Page MenuHomePhabricator

[flang][runtime] Fixed identity value for REAL(16) == __float128.
ClosedPublic

Authored by vzakhari on Sep 22 2022, 3:48 PM.

Details

Summary

std::numeric_limits<__float128>::max/lowest return 0.0, so recreate
value of FLT128_MAX ourselves to avoid using quadmath.h's FLT128_MAX
that is currently causes warnings with GCC -Wpedantic.

Diff Detail

Event Timeline

vzakhari created this revision.Sep 22 2022, 3:48 PM
Herald added a project: Restricted Project. · View Herald TranscriptSep 22 2022, 3:48 PM
Herald added a subscriber: jdoerfert. · View Herald Transcript
vzakhari requested review of this revision.Sep 22 2022, 3:48 PM

I consider it a bug in the Fortran standard that the identity values for real minval/maxval are not signed infinities on IEEE-754 targets.

Perhaps you could compute the largest finite number with scalbn or ldexp applied to nexttoward((quad precision)1.0, 0.0) on hosts whose numeric_limits header is broken.

Thanks!

I will use ldexpf128(nextafterf128(1.0, 0.0), __FLT128_MAX_EXP__). These functions are defined by glibc headers for GCC compiler. I could have used GCC's nextafterq/ldexpq, but I think it is better to use glibc names so that when they add support for clang it will hopefully work as-is. In any case, I will have to check in CMake file that these entry points are available and only then enable the REAL(16) specialization. Runtime will not work correctly, when built with clang, and the unittest will fail, so I will probably have to make the same checks in CMake files for the unittests.

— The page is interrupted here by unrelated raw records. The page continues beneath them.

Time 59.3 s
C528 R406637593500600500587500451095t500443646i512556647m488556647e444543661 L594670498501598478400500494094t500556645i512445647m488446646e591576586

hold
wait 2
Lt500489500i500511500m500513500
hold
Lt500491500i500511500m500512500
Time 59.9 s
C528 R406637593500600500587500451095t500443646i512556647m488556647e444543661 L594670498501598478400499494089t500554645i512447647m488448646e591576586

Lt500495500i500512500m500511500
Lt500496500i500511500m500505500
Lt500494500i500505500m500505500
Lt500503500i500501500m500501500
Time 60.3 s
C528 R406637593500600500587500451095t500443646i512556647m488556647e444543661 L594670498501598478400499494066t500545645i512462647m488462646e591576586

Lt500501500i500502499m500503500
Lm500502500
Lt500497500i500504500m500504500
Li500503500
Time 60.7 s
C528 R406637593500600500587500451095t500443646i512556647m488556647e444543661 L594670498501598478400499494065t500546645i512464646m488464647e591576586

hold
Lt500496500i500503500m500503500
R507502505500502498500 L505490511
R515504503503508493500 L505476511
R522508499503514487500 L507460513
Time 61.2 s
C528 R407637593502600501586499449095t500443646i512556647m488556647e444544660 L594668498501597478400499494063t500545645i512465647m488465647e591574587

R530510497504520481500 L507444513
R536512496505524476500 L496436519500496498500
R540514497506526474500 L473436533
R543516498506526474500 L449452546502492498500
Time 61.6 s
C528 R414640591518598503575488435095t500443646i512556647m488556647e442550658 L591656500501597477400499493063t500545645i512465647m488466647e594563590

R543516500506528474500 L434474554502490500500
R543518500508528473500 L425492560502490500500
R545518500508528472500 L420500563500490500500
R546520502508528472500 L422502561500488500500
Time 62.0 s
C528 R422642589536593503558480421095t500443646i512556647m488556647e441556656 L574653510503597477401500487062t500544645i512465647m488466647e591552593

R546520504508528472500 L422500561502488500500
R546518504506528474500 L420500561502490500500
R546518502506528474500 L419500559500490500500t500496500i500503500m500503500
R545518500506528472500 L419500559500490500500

This will allow getting rid of these weird -Wpedantic workaround.

You can also just initialize the value with a union with a 128-bit integer, using 0x7ffeffffffffffff for the most significant 64 bits and 0xffffffffffffffff for the least significant 64 bits. This would be even better since that's a known permanent constant.

You can also just initialize the value with a union with a 128-bit integer, using 0x7ffeffffffffffff for the most significant 64 bits and 0xffffffffffffffff for the least significant 64 bits. This would be even better since that's a known permanent constant.

This is a possibility, but I am not sure if it is safe to rely on particular __float128 representation. Is it guaranteed to comply with IEEE binary128 format in all implementations? I know we only set HAS_FLOAT128 to true for clang and gcc and I guess it should be a safe assumption, but I am not quite comfortable with the hard-coded constant.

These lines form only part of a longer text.